Flow diagram of the sequential exploratory mixed-methods approach applied in the study.

Phase 1: Qualitative Semi-structured Interviews

Participants

We conducted semi-structured interviews to identify key factors influencing clinicians’ decisions to start using clinical prediction models. Using purposive sampling, we recruited medical oncologists, radiation oncologists, surgical oncologists, clinical geneticists, and nurse specialists via the study team’s breast cancer clinician network. All participants were familiar with, but not necessarily using, clinical prediction models. The interview guide (Supplementary File A) was pilot tested with three clinicians prior to finalization.

Data collection

A trained epidemiologist with qualitative research experience (M.A.B.) conducted the interviews between March and November 2022, either in person, online, or by telephone, whichever was most convenient for the participant. The interviews had an average duration of 30 minutes. Data collection continued until we reached theoretical saturation (i.e., no new themes were emerging) and had sufficient diversity in clinical specialization, geographic location, and hospital type. All interviews were conducted in English, transcribed verbatim, and de-identified after transcription. Clinicians did not receive compensation for their participation.

Data analysis

We employed inductive and deductive thematic analysis to summarize the interview transcripts.

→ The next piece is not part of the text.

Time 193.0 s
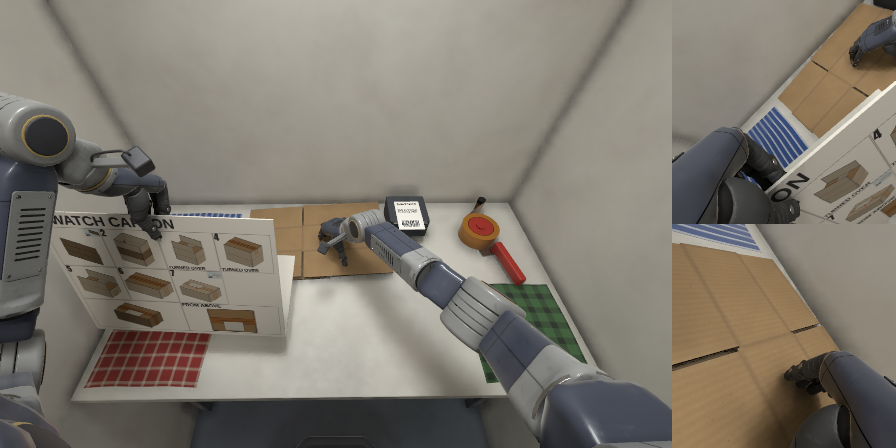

Two researchers (M.A.B. and E.G.E.) independently double-coded all transcripts using ATLAS.ti versions 9 and, later, 23.²⁰ The first five interviews served as a training set for developing the initial codebook. Regular meetings were held to review the codes and resolve any discrepancies, with a third researcher (M.K.S.) providing input when needed. As coding progressed, initial codes were consolidated into broader themes representing key factors. Less prevalent themes were retained as subfactors or omitted based on relevance and data support. New themes were added to the codebook as they emerged. Previously coded interviews were reviewed to ensure that the new codes were captured, with recoding performed when necessary. Quotes from the interviews were used to illustrate the themes.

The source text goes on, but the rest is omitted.